Gebrek aan brandstof
Het blokkeren gebeurt als er een fout is opgetreden tijdens het functioneren en de parkeer/hulpverwarming wordt uitgeschakeld. Om de blokkade te resetten, moet de parkeer/hulpverwarming uitgeschakeld worden met de afstandsbediening. Na drie mislukte pogingen zonder juiste ontsteking wordt de oververhitting/verwarming blokkade geactiveerd.
In dit geval, moet de "Deblokkeer de parkeerverwarming" gestart worden en dan moet de zekering voor de parkeer/hulpverwarming verwijderd worden.
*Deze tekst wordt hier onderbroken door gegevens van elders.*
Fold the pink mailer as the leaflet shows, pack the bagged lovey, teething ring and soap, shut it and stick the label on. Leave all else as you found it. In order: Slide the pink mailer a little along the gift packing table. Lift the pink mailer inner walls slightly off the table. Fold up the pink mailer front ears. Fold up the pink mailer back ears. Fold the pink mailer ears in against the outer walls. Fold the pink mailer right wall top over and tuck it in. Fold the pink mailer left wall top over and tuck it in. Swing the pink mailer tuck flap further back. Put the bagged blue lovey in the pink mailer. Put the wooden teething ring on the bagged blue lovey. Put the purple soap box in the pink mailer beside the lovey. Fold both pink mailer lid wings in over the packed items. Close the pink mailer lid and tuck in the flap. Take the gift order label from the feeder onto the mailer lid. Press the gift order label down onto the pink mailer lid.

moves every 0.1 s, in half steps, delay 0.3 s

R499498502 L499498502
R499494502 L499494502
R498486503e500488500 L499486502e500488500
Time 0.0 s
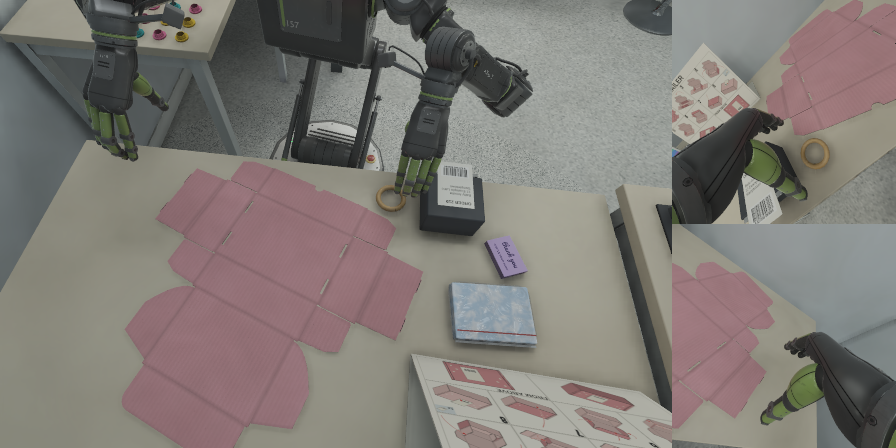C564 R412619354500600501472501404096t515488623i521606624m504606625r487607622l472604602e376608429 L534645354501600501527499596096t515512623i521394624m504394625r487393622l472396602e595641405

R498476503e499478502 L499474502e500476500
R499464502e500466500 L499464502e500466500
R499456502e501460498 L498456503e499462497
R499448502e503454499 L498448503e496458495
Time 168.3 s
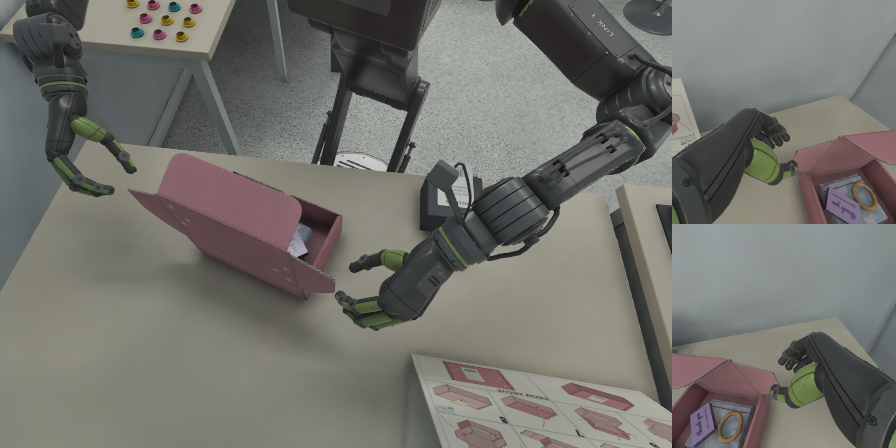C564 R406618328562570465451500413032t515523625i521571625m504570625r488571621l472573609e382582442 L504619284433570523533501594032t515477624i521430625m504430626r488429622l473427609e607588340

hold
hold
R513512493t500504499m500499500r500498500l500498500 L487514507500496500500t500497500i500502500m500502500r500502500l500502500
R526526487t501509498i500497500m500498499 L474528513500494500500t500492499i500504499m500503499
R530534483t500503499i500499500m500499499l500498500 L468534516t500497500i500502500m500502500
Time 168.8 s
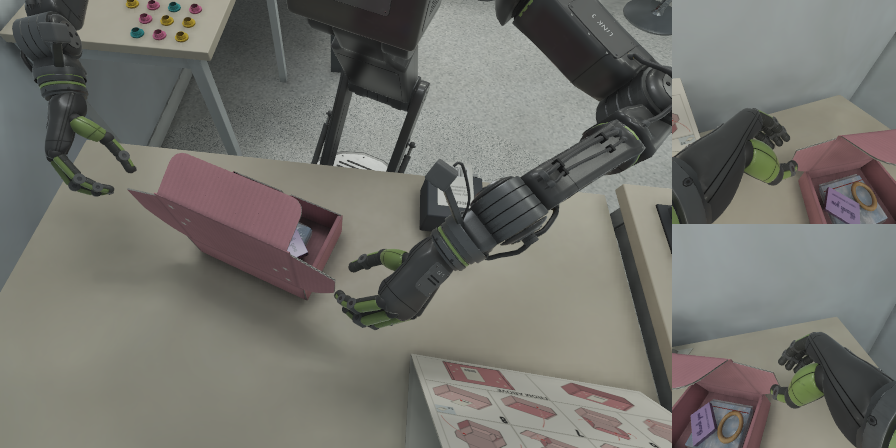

Informatie voor een werking zonder problemen van de parkeer/hulpverwarming:
Voorkom onderspanning, controleer de accu en wisselstroomdynamo. Er kunnen problemen ontstaan als er alleen in het voertuig gereden wordt voor korte afstanden. In geval van onderspanning, kan het zijn dat het besturingsorgaan voor de geïntegreerde verwarming/airconditioning automatisering geen startopdracht naar de parkeer/hulpverwarming stuurt waardoor hij niet start. Controleer om deze reden altijd het foutgeheugen van beide besturingsorganen van de parkeer/hulpverwarming en het besturingsorgaan van de geïntegreerde verwarming/airconditioning automatisering als er een probleem is.
Er moet genoeg brandstof in de tank zitten. Het waarschuwingslampje laag brandstofniveau zou niet aan moeten zijn op het dashboard.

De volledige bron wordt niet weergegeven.